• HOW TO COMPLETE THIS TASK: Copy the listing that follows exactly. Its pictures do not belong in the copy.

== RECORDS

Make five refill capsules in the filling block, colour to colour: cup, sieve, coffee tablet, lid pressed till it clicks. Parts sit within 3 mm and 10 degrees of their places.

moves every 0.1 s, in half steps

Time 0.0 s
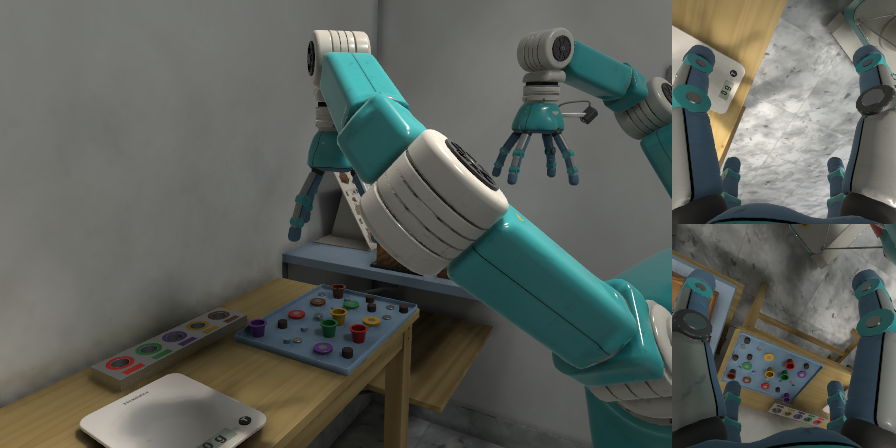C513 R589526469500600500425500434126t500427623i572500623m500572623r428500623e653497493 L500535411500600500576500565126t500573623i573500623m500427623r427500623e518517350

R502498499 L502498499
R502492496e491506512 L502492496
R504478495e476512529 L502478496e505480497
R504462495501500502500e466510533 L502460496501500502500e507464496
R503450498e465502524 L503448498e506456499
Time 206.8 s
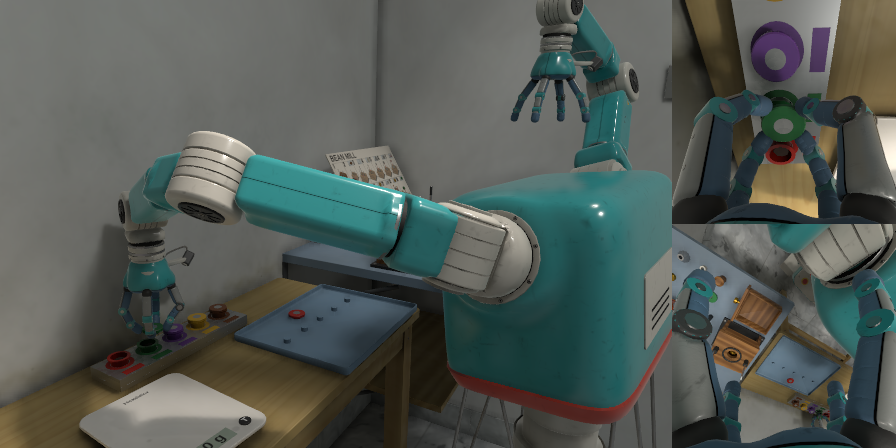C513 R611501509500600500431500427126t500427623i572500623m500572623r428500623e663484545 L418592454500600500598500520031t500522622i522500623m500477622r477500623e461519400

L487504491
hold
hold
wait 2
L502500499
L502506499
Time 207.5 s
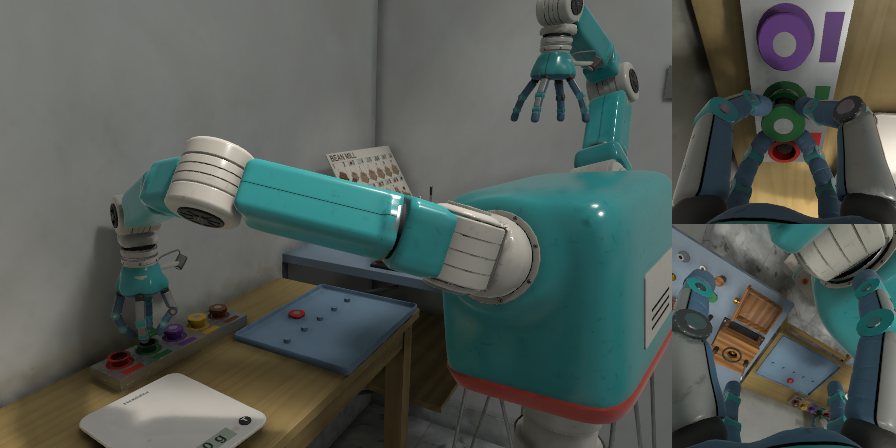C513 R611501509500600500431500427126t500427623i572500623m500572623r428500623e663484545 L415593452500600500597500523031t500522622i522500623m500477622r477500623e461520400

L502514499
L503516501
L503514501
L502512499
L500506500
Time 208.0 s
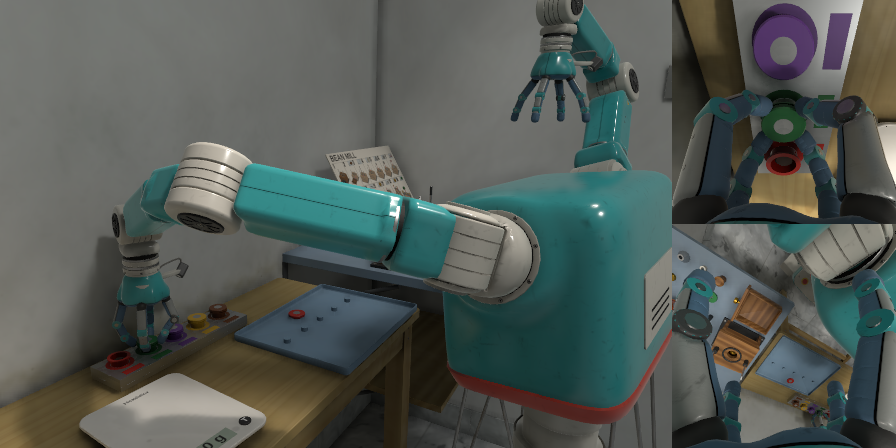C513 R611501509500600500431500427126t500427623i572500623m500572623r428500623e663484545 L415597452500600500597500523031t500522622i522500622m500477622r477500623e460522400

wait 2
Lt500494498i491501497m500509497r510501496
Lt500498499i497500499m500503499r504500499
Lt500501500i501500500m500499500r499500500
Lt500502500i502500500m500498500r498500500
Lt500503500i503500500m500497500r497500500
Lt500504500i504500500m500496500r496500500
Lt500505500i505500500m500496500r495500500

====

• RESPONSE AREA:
Make five refill capsules in the filling block, colour to colour: cup, sieve, coffee tablet, lid pressed till it clicks. Parts sit within 3 mm and 10 degrees of their places.

moves every 0.1 s, in half steps

Time 0.0 s
C513 R589526469500600500425500434126t500427623i572500623m500572623r428500623e653497493 L500535411500600500576500565126t500573623i573500623m500427623r427500623e518517350

R502498499 L502498499
R502492496e491506512 L502492496
R504478495e476512529 L502478496e505480497
R504462495501500502500e466510533 L502460496501500502500e507464496
R503450498e465502524 L503448498e506456499
Time 206.8 s
C513 R611501509500600500431500427126t500427623i572500623m500572623r428500623e663484545 L418592454500600500598500520031t500522622i522500623m500477622r477500623e461519400

L487504491
hold
hold
wait 2
L502500499
L502506499
Time 207.5 s
C513 R611501509500600500431500427126t500427623i572500623m500572623r428500623e663484545 L415593452500600500597500523031t500522622i522500623m500477622r477500623e461520400

L502514499
L503516501
L503514501
L502512499
L500506500
Time 208.0 s
C513 R611501509500600500431500427126t500427623i572500623m500572623r428500623e663484545 L415597452500600500597500523031t500522622i522500622m500477622r477500623e460522400

wait 2
Lt500494498i491501497m500509497r510501496
Lt500498499i497500499m500503499r504500499
Lt500501500i501500500m500499500r499500500
Lt500502500i502500500m500498500r498500500
Lt500503500i503500500m500497500r497500500
Lt500504500i504500500m500496500r496500500
Lt500505500i505500500m500496500r495500500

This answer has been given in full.